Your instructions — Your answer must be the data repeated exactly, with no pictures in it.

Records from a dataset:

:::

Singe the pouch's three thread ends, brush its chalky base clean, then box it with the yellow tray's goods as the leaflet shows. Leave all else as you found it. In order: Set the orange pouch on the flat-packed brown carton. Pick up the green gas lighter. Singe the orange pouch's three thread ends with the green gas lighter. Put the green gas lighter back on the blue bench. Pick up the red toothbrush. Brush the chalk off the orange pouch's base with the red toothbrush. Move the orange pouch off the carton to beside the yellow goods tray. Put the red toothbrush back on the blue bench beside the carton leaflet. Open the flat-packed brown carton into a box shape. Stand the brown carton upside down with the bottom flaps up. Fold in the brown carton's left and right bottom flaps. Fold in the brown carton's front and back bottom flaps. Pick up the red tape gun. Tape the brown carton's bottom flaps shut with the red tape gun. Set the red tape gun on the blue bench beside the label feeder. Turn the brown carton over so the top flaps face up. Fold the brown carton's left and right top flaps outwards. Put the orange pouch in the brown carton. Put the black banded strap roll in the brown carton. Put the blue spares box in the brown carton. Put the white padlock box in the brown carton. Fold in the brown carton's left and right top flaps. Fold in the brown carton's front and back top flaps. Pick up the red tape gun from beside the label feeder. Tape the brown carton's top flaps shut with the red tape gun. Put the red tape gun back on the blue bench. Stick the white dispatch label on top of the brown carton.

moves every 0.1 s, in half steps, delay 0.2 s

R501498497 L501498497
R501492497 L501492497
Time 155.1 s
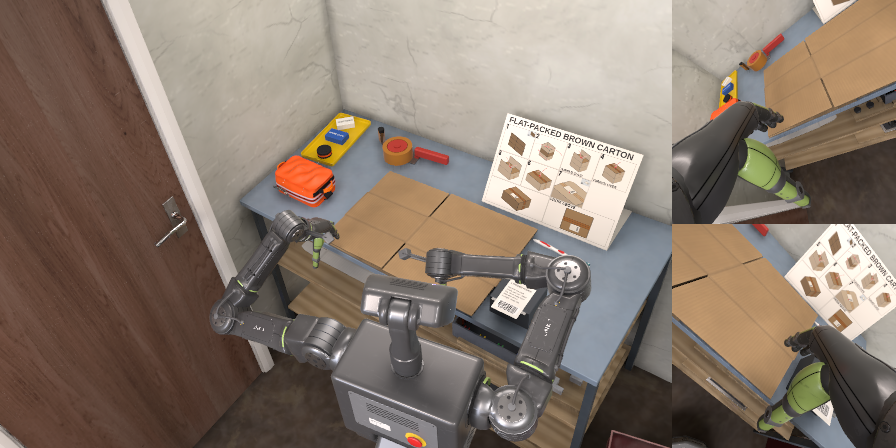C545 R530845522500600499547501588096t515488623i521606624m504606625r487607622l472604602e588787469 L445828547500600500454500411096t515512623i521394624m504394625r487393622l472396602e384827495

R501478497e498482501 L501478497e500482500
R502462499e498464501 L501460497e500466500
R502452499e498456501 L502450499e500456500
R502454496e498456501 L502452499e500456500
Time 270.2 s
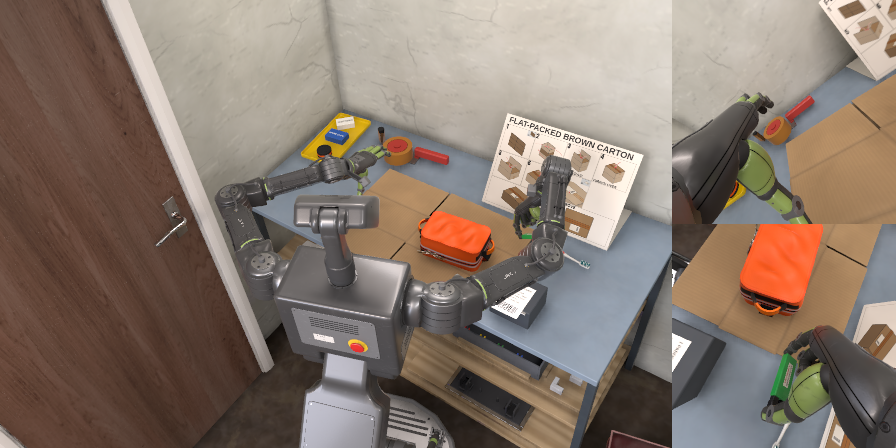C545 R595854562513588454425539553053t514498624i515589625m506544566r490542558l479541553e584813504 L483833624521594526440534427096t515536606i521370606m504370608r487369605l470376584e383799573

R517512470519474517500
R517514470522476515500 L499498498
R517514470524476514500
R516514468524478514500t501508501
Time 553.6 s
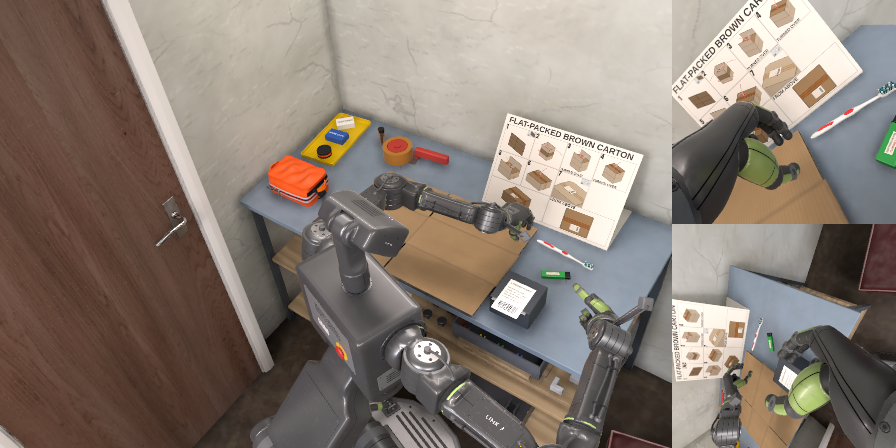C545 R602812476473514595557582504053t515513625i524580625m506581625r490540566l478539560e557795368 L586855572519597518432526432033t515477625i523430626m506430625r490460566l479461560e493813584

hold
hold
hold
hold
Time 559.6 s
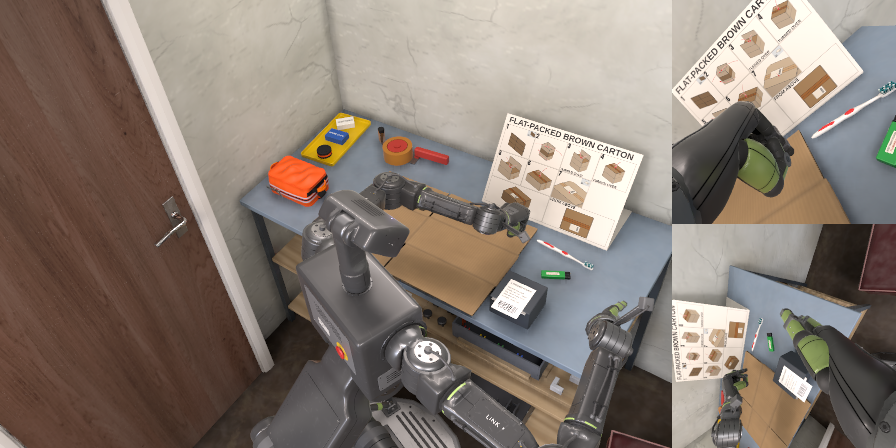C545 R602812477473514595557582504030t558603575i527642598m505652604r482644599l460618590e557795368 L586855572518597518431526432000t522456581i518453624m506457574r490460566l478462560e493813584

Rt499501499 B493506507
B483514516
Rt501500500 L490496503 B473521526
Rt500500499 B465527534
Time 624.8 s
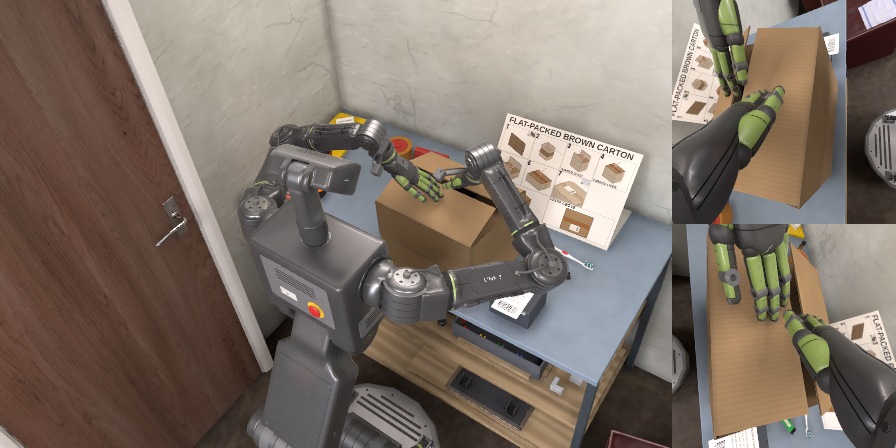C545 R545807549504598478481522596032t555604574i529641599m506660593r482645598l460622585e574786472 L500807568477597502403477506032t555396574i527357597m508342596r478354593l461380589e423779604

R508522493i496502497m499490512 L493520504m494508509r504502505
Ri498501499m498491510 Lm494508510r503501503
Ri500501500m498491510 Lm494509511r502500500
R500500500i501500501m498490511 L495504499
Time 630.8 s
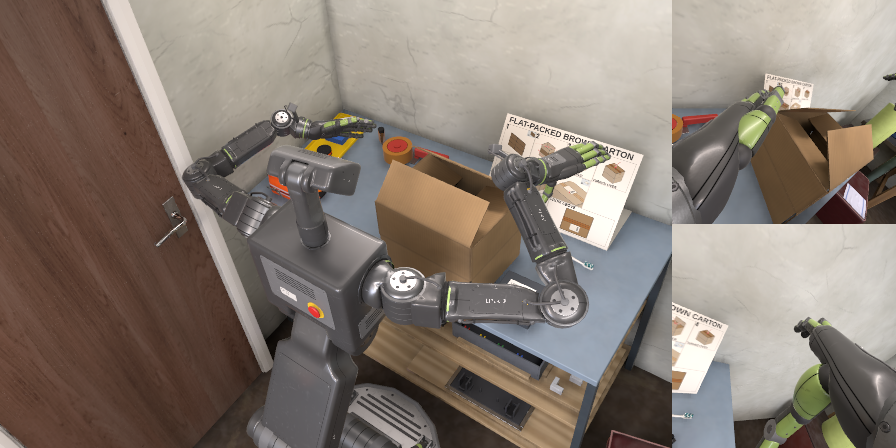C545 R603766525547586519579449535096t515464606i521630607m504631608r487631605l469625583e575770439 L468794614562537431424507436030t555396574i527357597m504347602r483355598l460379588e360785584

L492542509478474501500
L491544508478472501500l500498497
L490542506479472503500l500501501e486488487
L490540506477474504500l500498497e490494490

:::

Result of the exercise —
Singe the pouch's three thread ends, brush its chalky base clean, then box it with the yellow tray's goods as the leaflet shows. Leave all else as you found it. In order: Set the orange pouch on the flat-packed brown carton. Pick up the green gas lighter. Singe the orange pouch's three thread ends with the green gas lighter. Put the green gas lighter back on the blue bench. Pick up the red toothbrush. Brush the chalk off the orange pouch's base with the red toothbrush. Move the orange pouch off the carton to beside the yellow goods tray. Put the red toothbrush back on the blue bench beside the carton leaflet. Open the flat-packed brown carton into a box shape. Stand the brown carton upside down with the bottom flaps up. Fold in the brown carton's left and right bottom flaps. Fold in the brown carton's front and back bottom flaps. Pick up the red tape gun. Tape the brown carton's bottom flaps shut with the red tape gun. Set the red tape gun on the blue bench beside the label feeder. Turn the brown carton over so the top flaps face up. Fold the brown carton's left and right top flaps outwards. Put the orange pouch in the brown carton. Put the black banded strap roll in the brown carton. Put the blue spares box in the brown carton. Put the white padlock box in the brown carton. Fold in the brown carton's left and right top flaps. Fold in the brown carton's front and back top flaps. Pick up the red tape gun from beside the label feeder. Tape the brown carton's top flaps shut with the red tape gun. Put the red tape gun back on the blue bench. Stick the white dispatch label on top of the brown carton.

moves every 0.1 s, in half steps, delay 0.2 s

R501498497 L501498497
R501492497 L501492497
Time 155.1 s
C545 R530845522500600499547501588096t515488623i521606624m504606625r487607622l472604602e588787469 L445828547500600500454500411096t515512623i521394624m504394625r487393622l472396602e384827495

R501478497e498482501 L501478497e500482500
R502462499e498464501 L501460497e500466500
R502452499e498456501 L502450499e500456500
R502454496e498456501 L502452499e500456500
Time 270.2 s
C545 R595854562513588454425539553053t514498624i515589625m506544566r490542558l479541553e584813504 L483833624521594526440534427096t515536606i521370606m504370608r487369605l470376584e383799573

R517512470519474517500
R517514470522476515500 L499498498
R517514470524476514500
R516514468524478514500t501508501
Time 553.6 s
C545 R602812476473514595557582504053t515513625i524580625m506581625r490540566l478539560e557795368 L586855572519597518432526432033t515477625i523430626m506430625r490460566l479461560e493813584

hold
hold
hold
hold
Time 559.6 s
C545 R602812477473514595557582504030t558603575i527642598m505652604r482644599l460618590e557795368 L586855572518597518431526432000t522456581i518453624m506457574r490460566l478462560e493813584

Rt499501499 B493506507
B483514516
Rt501500500 L490496503 B473521526
Rt500500499 B465527534
Time 624.8 s
C545 R545807549504598478481522596032t555604574i529641599m506660593r482645598l460622585e574786472 L500807568477597502403477506032t555396574i527357597m508342596r478354593l461380589e423779604

R508522493i496502497m499490512 L493520504m494508509r504502505
Ri498501499m498491510 Lm494508510r503501503
Ri500501500m498491510 Lm494509511r502500500
R500500500i501500501m498490511 L495504499
Time 630.8 s
C545 R603766525547586519579449535096t515464606i521630607m504631608r487631605l469625583e575770439 L468794614562537431424507436030t555396574i527357597m504347602r483355598l460379588e360785584

L492542509478474501500
L491544508478472501500l500498497
L490542506479472503500l500501501e486488487
L490540506477474504500l500498497e490494490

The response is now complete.